Longitudinal Vehicle Motion Prediction in Urban Settings With Traffic Light Interaction

Longitudinal Vehicle Motion Prediction in Urban Settings With Traffic Light Interaction

Abstract:

Predictive cruise control functions designed to reduce the energy consumption of intelligent and automated vehicles require an accurate prediction of the upcoming traffic situation in general and the preceding vehicle in particular. This article presents the implementation of prediction models which do not rely on explicit information of the entire preceding vehicle queue. Using this assumption, prediction algorithms based on Conditional Linear Gauss (CLG) models and Deep Neural Network (DNNs) were trained using real-world measurements in an urban setting. The training was conducted with 6.6 hours of driving data specifically collected for this study.
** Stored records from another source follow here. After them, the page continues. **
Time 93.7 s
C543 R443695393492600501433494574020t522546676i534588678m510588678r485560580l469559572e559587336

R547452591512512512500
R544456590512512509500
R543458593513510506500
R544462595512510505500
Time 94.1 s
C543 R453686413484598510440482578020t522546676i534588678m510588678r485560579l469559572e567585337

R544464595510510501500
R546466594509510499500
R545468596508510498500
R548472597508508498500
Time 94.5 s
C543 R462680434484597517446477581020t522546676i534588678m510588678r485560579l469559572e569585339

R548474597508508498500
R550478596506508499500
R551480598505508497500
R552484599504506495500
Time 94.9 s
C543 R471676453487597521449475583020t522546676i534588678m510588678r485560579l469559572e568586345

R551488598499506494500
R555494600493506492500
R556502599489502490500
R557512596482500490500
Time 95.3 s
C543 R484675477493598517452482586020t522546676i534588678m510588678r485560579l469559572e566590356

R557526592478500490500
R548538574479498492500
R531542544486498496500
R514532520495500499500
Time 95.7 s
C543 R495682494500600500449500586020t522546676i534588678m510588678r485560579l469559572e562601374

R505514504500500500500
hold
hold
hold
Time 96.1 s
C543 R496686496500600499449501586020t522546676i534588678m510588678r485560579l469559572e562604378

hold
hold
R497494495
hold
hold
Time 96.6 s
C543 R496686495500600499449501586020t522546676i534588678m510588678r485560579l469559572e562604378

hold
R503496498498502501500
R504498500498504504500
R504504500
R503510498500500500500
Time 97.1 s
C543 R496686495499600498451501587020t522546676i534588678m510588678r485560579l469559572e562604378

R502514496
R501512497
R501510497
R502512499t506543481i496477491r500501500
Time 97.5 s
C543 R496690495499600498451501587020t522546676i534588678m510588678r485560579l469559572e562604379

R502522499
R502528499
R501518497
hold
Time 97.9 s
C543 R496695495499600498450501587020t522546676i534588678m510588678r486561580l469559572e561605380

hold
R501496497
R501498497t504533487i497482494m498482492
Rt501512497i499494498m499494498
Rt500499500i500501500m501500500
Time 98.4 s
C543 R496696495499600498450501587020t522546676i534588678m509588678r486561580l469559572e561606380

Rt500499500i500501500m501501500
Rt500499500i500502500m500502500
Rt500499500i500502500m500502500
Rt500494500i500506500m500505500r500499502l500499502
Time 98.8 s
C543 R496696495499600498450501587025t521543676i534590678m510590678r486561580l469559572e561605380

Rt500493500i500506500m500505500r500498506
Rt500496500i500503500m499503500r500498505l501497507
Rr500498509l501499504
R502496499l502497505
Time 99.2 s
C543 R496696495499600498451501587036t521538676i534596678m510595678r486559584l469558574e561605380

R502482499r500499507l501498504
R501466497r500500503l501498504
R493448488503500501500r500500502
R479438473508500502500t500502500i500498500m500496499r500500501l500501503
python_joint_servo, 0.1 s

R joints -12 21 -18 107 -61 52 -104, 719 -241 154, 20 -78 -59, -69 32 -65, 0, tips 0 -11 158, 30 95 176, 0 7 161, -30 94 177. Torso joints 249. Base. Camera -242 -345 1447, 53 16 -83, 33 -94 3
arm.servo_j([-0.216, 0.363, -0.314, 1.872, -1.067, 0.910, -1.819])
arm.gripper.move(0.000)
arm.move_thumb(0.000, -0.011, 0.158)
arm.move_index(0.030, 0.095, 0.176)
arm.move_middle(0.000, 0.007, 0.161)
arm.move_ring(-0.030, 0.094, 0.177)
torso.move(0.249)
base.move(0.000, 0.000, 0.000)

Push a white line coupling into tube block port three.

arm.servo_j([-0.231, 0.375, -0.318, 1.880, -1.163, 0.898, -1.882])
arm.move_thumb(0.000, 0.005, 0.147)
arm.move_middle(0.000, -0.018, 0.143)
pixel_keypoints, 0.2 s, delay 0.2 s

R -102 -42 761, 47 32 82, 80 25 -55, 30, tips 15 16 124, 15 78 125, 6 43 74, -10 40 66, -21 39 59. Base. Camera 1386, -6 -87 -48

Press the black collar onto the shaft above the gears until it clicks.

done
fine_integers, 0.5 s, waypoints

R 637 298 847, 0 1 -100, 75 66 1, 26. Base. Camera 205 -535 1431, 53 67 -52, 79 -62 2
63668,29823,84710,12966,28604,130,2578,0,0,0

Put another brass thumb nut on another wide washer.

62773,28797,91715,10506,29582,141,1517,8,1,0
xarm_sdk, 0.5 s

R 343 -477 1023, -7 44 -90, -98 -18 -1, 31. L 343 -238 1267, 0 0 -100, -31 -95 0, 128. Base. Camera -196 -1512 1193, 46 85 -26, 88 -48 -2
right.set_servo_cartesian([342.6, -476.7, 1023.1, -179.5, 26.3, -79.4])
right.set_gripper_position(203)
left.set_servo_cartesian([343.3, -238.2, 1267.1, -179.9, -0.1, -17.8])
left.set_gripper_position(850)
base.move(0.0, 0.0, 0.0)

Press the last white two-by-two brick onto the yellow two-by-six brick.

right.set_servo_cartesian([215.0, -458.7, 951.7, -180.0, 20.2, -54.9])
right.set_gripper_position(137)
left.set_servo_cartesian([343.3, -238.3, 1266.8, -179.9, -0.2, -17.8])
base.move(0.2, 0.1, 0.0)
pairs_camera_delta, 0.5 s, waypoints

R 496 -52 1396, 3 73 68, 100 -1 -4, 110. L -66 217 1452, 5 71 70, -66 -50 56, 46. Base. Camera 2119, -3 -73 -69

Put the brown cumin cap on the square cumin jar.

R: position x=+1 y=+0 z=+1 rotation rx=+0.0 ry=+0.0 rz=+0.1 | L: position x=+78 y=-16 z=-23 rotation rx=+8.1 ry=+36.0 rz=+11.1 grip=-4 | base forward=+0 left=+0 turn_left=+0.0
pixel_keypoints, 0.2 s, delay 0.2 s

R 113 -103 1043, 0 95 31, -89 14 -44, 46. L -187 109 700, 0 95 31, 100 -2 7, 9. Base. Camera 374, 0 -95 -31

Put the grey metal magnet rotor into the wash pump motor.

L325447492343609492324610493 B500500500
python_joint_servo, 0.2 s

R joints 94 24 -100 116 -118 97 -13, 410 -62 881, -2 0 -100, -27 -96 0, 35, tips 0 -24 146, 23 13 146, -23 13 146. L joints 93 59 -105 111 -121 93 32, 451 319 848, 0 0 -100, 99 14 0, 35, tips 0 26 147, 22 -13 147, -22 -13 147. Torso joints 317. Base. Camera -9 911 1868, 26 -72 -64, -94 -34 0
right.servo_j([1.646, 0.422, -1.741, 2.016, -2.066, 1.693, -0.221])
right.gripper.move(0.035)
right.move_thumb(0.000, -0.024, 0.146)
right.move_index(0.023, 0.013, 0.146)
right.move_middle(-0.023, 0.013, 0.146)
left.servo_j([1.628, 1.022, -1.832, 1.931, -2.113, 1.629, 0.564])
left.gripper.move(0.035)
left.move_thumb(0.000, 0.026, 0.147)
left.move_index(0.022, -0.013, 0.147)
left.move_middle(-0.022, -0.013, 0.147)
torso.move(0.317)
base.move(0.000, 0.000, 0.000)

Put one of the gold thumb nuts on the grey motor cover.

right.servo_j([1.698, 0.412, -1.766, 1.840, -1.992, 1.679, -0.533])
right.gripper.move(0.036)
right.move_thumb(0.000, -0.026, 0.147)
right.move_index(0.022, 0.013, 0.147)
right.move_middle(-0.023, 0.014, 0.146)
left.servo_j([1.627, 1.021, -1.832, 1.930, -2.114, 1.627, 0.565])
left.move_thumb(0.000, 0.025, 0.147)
The results show that both approaches can provide accurate estimates of a preceding vehicle’s motion. For the CLG models, a queue-estimation logic was implemented to improve the prediction accuracy. The most accurate prediction could be obtained when DNNs are set up with Long Short-Term Memory (LSTM) layers, capable of modeling time dependencies. The results also show that accurate short and mid term predictions of a vehicle’s trajectory can be made based primarily on sensor data, even when no or only little data from vehicle-to-vehicle (V2V) communication is available.